4.3 Hardware Data Protection
Hardware features protect against inadvertent programs to the AT29LV020 in the following
ways: (a) VCC sense–ifV
CC is below 1.8V (typical), the program function is inhibited; (b) VCC
power on delay once VCC has reached the VCC sense level, the device will automatically time
out 10 ms (typical) before programming; (c) Program inhibit holding any one of OE low, CE
high or WE high inhibits program cycles; and (d) Noise filter pulses of less than 15 ns (typical)
on the WE or CE inputs will not initiate a program cycle.
4.4 Input Levels
While operating with a 3.3V ±10% power supply, the address inputs and control inputs (OE, CE
and WE) may be driven from 0 to 5.5V without adversely affecting the operation of the device.
The I/O lines can be driven from 0 to 3.6V.
4.5 Product Identification
The product identification mode identifies the device and manufacturer as Atmel. It may be
accessed by hardware or software operation. The hardware operation mode can be used by an
external programmer to identify the correct programming algorithm for the Atmel product.

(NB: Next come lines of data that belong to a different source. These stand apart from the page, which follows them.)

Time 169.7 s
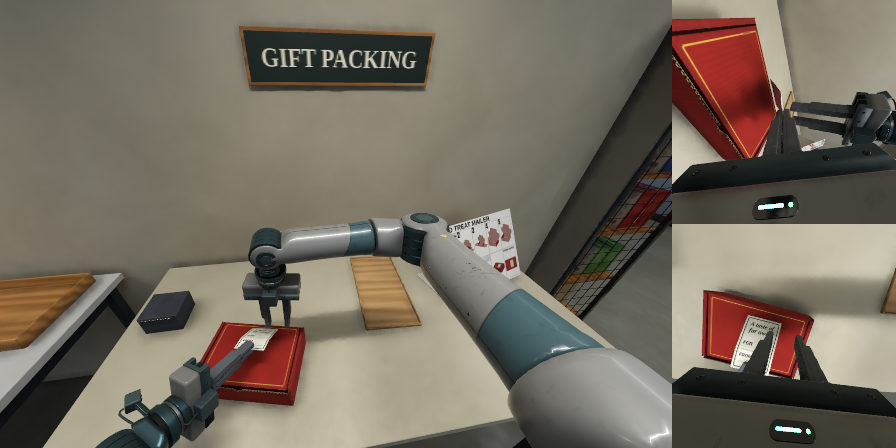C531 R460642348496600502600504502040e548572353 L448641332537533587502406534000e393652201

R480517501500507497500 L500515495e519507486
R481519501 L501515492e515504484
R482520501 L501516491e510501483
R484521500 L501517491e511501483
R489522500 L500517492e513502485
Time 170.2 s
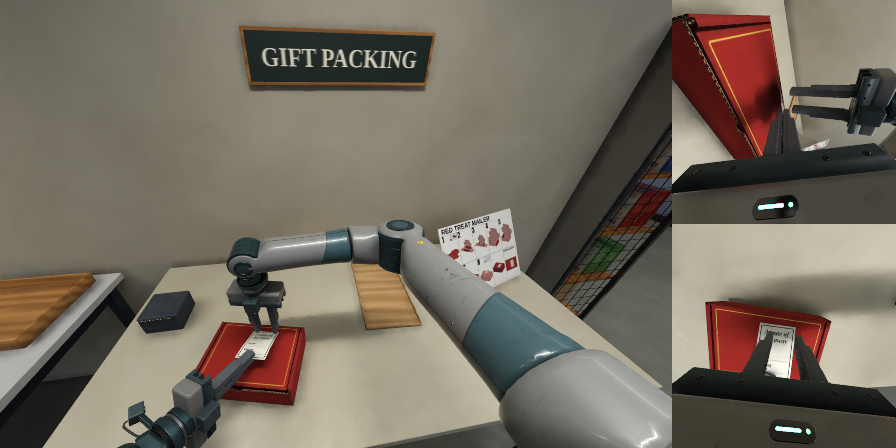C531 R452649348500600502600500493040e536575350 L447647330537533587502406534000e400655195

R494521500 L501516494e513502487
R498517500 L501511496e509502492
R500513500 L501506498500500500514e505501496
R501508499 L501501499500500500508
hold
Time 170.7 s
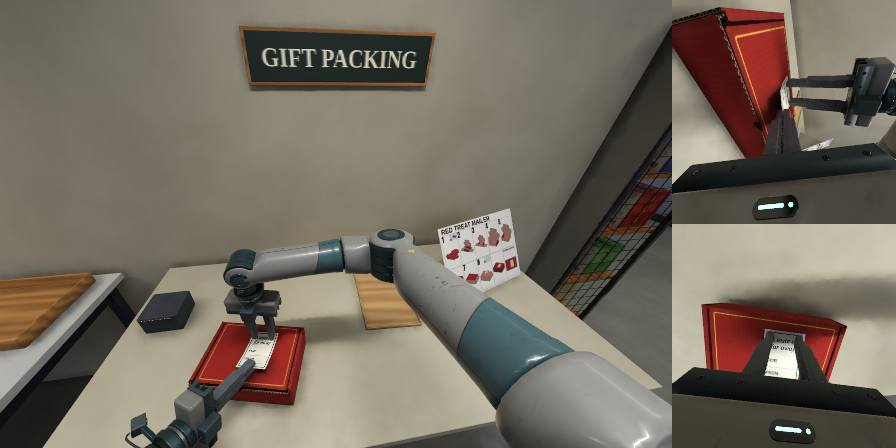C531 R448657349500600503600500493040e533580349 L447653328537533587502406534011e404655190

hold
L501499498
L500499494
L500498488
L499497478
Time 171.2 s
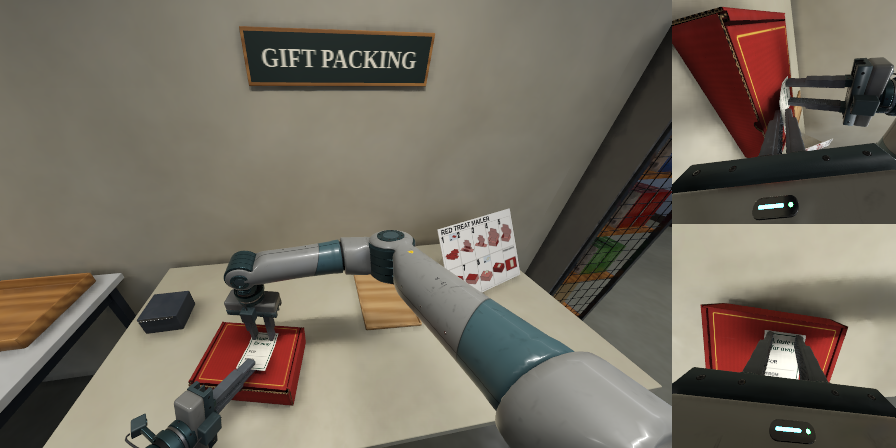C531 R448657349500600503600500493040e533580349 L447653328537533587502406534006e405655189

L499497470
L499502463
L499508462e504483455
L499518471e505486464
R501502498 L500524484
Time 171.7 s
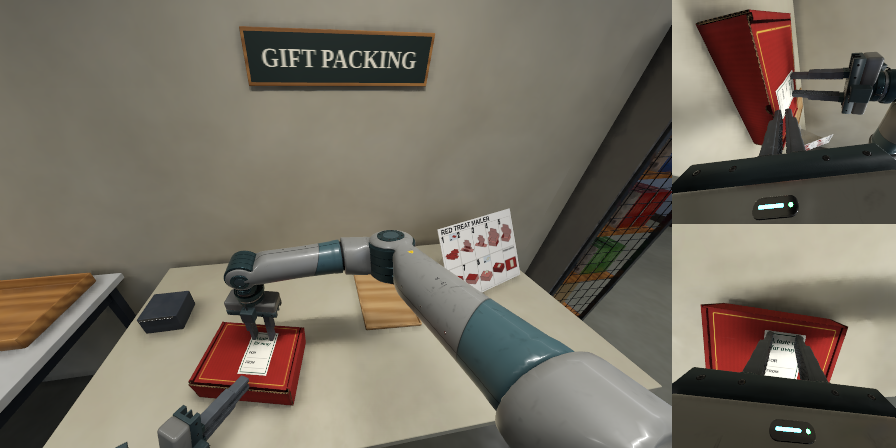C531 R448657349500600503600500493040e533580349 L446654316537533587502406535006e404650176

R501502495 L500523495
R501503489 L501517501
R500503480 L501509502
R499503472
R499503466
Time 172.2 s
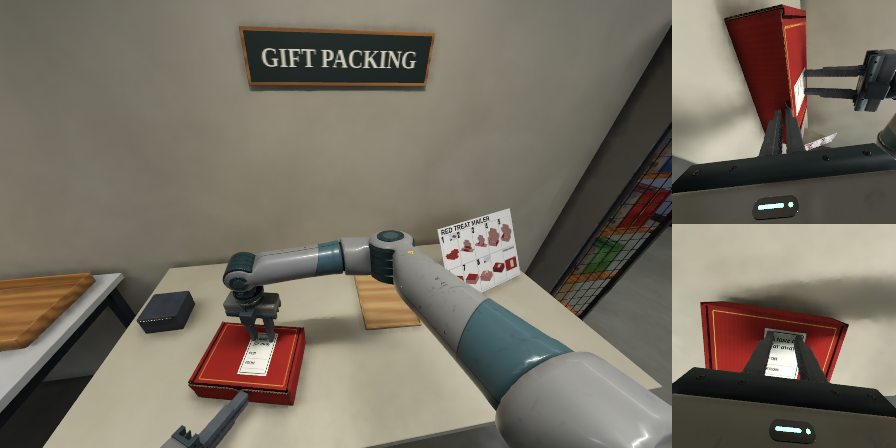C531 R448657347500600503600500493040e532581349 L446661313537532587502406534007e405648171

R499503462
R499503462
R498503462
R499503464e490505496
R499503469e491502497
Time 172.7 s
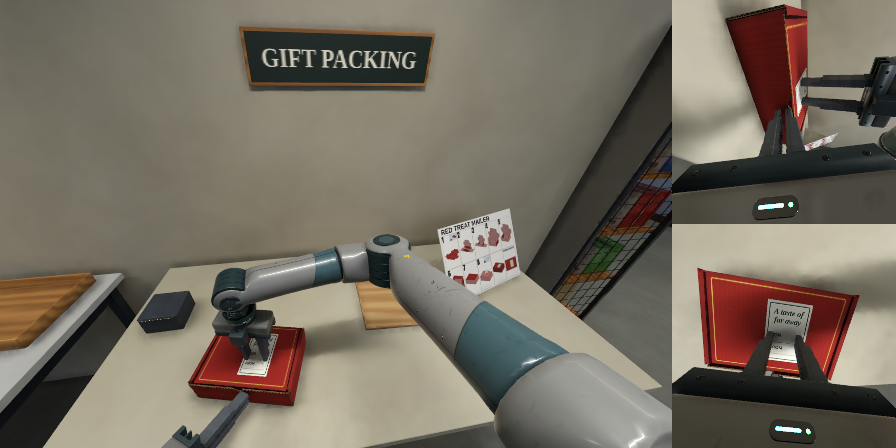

In addition, users may wish to use the software product identification mode to identify the part
(i.e., using the device code), and have the system software use the appropriate sector size for
program operations. In this manner, the user can have a common board design for 256K to
4-megabit densities and, with each density’s sector size in a memory map, have the system soft-
ware apply the appropriate sector size.
For details, see Operating Modes (for hardware operation) or Software Product Identification.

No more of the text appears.